There were a few root causes for these issues, but the most important one was Sync Engine Classic’s data model. The data model was designed for a simpler world without sharing, and files lacked a stable identifier that would be preserved across moves. … Changing the foundational nouns of a system is often impossible to do in small pieces, and we quickly ran out of effective incremental improvements.
This wouldn’t be a PMTL article without a technical explainer so at last, here we are.
A data model is the structure that encapsulates all the relevant data for a given system. The layout of the data model is important because it must be universal and, therefore, consistent. The data model is a concept used by all component systems as a contract for what data will be present in a particular context, similar to how APIs are used between systems as a contract for their communication.
Whenever a structure is used widely, and especially if it’s used for coordination, it becomes incredibly difficult to change it in any significant way. To do so would break existing assumptions for how the system should work (hence the term “breaking change”), and require a significant migration effort to ensure no data gets left behind.
Let’s illustrate this problem with a (significantly) simplified guess of how Dropbox’s data model for a file might look.
- file - owner - title - parent - contents
Computers can uniquely identify a file via its location on the computer (which is why you can’t have two things with the same name in the same folder). For example:
could describe a draft of this article that sits in a folder in a folder on my computer’s desktop.
Using the information provided in this data model, Dropbox could recursively unwrap the
parent field until it had much the same thing:
Path = owner + [recursive-unwrap: parent] + title
Given that Dropbox syncs within your computer’s file system, this is a pretty reasonable path forward.
Now let’s introduce file sharing. The file would now have to be in multiple user’s accounts, which might lead us to change
parents to a list, to capture everyone the file is shared with:
- file - owners --> list - parents --> list ...
How do you identify the file now? There are multiple paths that are valid. You could choose one, but what if that person moves the file? Now the old identifying path is out of date, plus you have to update everyone else who also had access to the file!
This is where the “stable identifier” mentioned in the excerpt would help. If every article had a unique ID, this problem could be solved. But the original data model didn’t include space for an ID! To introduce this change, not only would every line of code that referred to a file have to be updated, but we’d have to ensure every file also got an ID assigned to it. This is a massive undertaking, and a risky one too.

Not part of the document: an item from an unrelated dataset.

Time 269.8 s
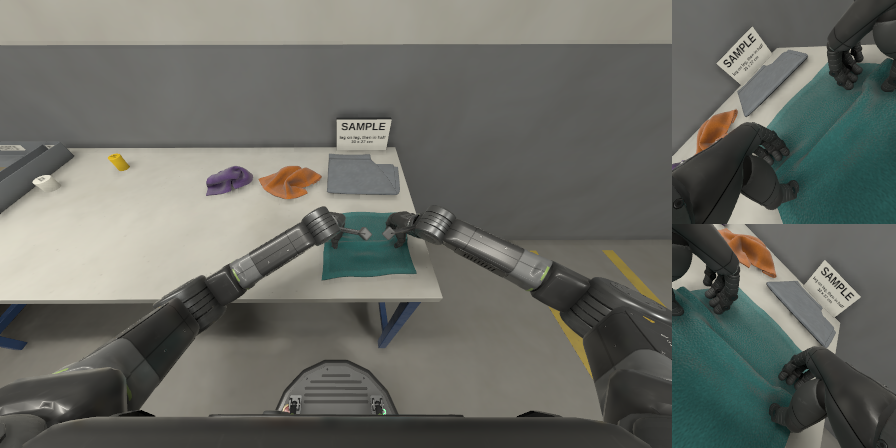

We could narrow the scope by only adding IDs to shared files, but then we’re back to the earlier of this article: will this internal inconsistency prevent you from presenting an intuitive product externally?
This is the problem with having a data model that doesn’t fit your use cases anymore. To contend with a paradigm shift, by no fault of their own, the old sync engine was now woefully inadequate for handling files in the new, shared-filed world.
This example perfectly summed up each of the three lessons of this article:
- Present an intuitive product that works how others think it should.
- A series of correct decisions in the moment can still lead to a poor outcome down the line.
- Data models are seriously tricky.
Engineering blog posts, especially well-written ones from reputable software companies, provide valuable high-level insight into what engineering challenges a company faces and how they approached the problem. By reading them, you not only familiarize yourself with the terminology, but also with the core challenges you’ll be dealing with as a product manager in your own company.